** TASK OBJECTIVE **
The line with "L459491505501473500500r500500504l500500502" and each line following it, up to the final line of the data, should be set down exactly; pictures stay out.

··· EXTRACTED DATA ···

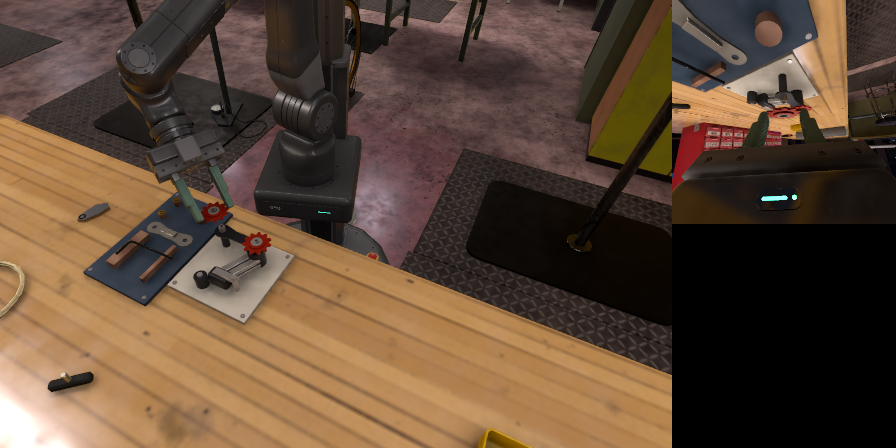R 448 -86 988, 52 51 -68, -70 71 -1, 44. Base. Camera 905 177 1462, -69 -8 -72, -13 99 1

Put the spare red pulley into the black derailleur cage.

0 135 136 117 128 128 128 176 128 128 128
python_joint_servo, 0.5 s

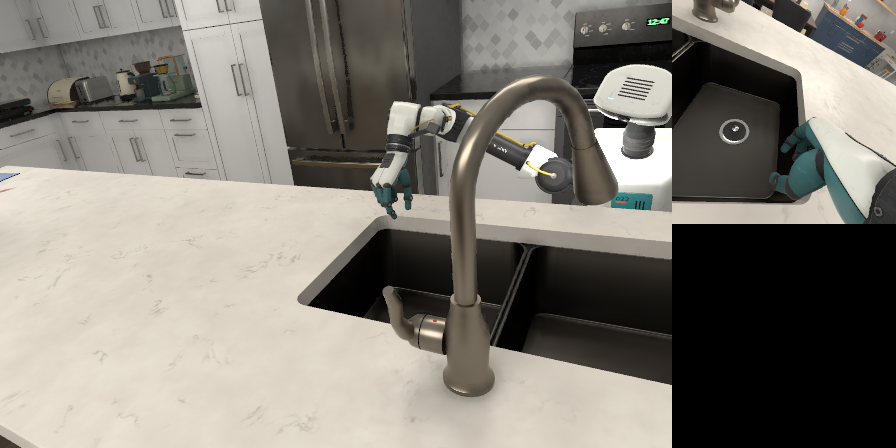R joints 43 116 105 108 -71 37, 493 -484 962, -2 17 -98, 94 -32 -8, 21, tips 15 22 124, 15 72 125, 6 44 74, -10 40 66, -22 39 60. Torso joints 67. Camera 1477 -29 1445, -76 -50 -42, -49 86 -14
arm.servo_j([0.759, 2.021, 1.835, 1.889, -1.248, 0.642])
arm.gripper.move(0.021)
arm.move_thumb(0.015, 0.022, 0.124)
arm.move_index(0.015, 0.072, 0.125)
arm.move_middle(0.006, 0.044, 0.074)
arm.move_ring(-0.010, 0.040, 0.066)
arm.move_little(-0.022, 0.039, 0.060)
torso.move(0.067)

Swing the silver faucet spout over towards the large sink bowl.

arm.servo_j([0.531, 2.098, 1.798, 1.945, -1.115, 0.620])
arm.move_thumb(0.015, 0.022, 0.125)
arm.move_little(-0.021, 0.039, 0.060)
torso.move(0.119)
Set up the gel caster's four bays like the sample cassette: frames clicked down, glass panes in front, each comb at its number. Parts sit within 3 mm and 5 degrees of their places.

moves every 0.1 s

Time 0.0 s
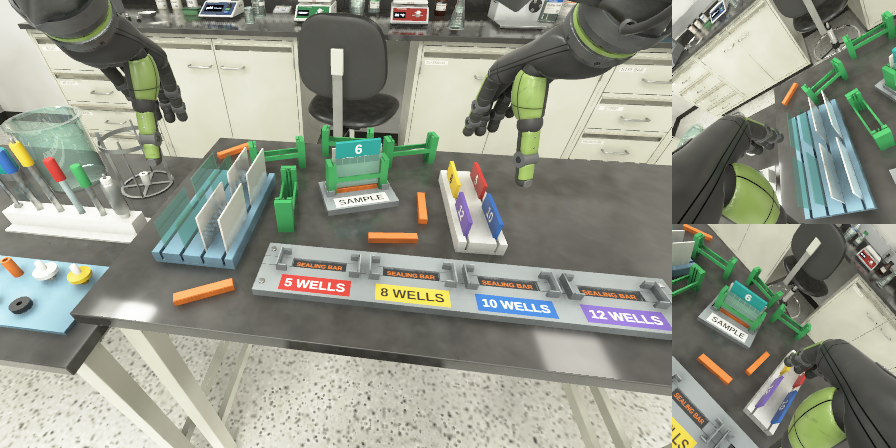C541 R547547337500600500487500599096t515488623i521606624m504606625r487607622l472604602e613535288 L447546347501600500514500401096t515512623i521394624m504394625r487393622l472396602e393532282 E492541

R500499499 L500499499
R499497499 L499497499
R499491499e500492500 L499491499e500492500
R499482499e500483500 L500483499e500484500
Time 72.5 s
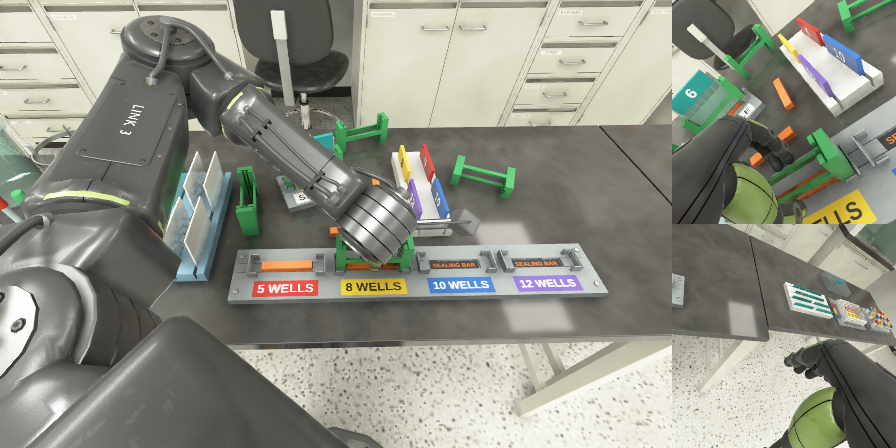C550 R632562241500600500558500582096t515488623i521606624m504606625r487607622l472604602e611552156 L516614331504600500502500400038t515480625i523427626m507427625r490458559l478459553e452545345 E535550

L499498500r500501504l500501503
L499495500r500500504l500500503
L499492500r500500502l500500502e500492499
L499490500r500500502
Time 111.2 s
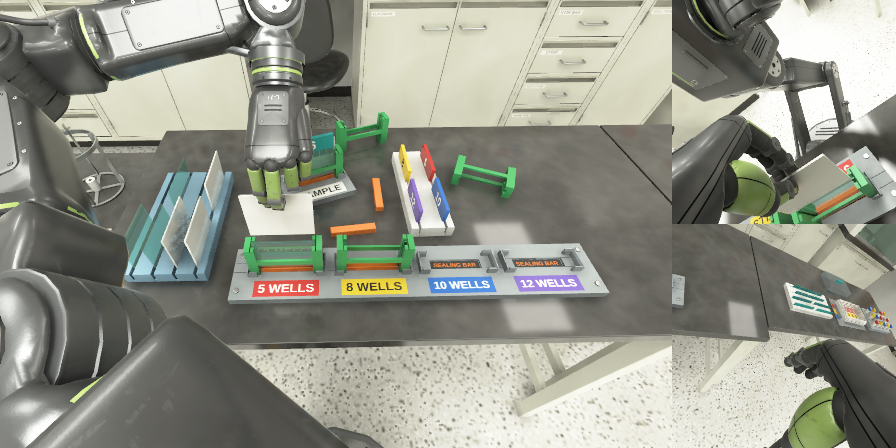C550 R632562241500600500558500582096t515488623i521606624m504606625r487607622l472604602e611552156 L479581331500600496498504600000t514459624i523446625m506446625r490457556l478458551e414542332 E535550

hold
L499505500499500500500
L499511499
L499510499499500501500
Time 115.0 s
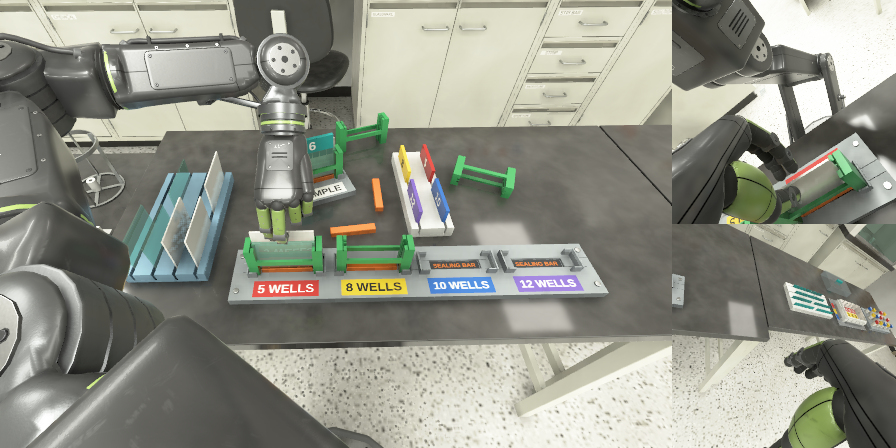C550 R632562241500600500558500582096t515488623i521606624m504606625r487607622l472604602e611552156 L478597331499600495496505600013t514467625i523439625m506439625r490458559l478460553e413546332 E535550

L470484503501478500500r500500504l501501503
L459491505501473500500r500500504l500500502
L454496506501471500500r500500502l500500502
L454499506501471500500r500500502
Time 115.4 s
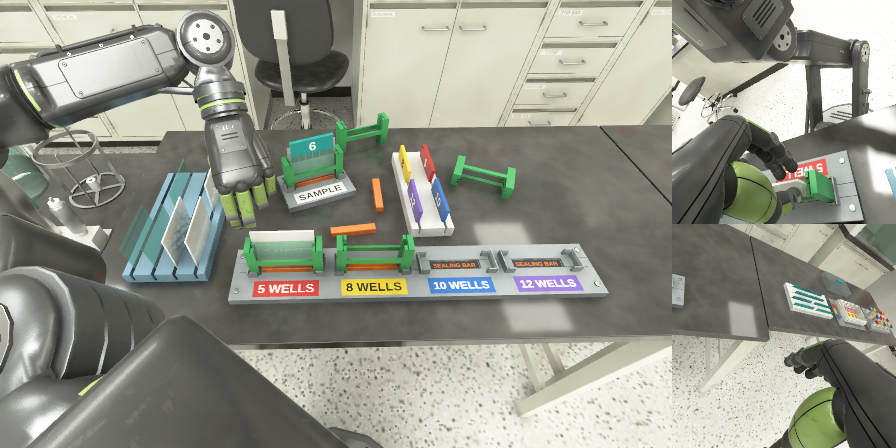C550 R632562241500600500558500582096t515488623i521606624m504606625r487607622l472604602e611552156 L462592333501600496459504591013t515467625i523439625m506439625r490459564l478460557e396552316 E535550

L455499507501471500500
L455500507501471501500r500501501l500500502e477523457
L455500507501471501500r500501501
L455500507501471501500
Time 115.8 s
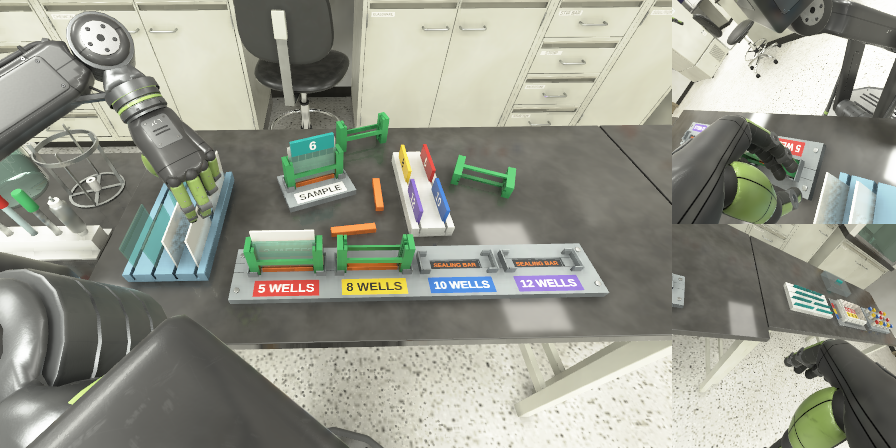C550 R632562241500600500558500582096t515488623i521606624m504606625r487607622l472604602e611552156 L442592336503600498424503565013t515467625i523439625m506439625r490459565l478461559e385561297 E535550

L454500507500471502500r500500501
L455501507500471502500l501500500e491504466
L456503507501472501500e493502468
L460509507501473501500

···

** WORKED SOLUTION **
L459491505501473500500r500500504l500500502
L454496506501471500500r500500502l500500502
L454499506501471500500r500500502
Time 115.4 s
C550 R632562241500600500558500582096t515488623i521606624m504606625r487607622l472604602e611552156 L462592333501600496459504591013t515467625i523439625m506439625r490459564l478460557e396552316 E535550

L455499507501471500500
L455500507501471501500r500501501l500500502e477523457
L455500507501471501500r500501501
L455500507501471501500
Time 115.8 s
C550 R632562241500600500558500582096t515488623i521606624m504606625r487607622l472604602e611552156 L442592336503600498424503565013t515467625i523439625m506439625r490459565l478461559e385561297 E535550

L454500507500471502500r500500501
L455501507500471502500l501500500e491504466
L456503507501472501500e493502468
L460509507501473501500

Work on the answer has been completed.